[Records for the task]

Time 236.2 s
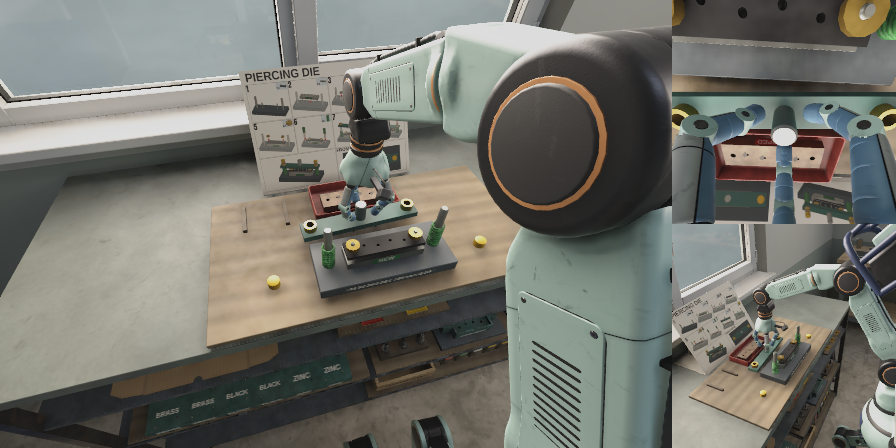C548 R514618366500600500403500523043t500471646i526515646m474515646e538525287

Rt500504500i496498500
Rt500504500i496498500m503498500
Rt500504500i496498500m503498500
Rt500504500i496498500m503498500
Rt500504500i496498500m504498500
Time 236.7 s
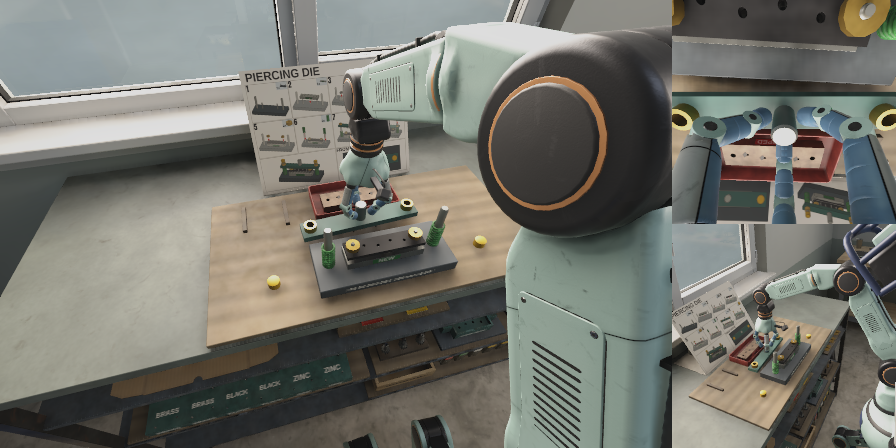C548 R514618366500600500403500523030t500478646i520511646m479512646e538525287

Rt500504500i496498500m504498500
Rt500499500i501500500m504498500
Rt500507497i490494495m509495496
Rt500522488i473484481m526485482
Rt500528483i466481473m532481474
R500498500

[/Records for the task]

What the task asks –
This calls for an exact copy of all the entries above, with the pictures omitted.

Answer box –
Time 236.2 s
C548 R514618366500600500403500523043t500471646i526515646m474515646e538525287

Rt500504500i496498500
Rt500504500i496498500m503498500
Rt500504500i496498500m503498500
Rt500504500i496498500m503498500
Rt500504500i496498500m504498500
Time 236.7 s
C548 R514618366500600500403500523030t500478646i520511646m479512646e538525287

Rt500504500i496498500m504498500
Rt500499500i501500500m504498500
Rt500507497i490494495m509495496
Rt500522488i473484481m526485482
Rt500528483i466481473m532481474
R500498500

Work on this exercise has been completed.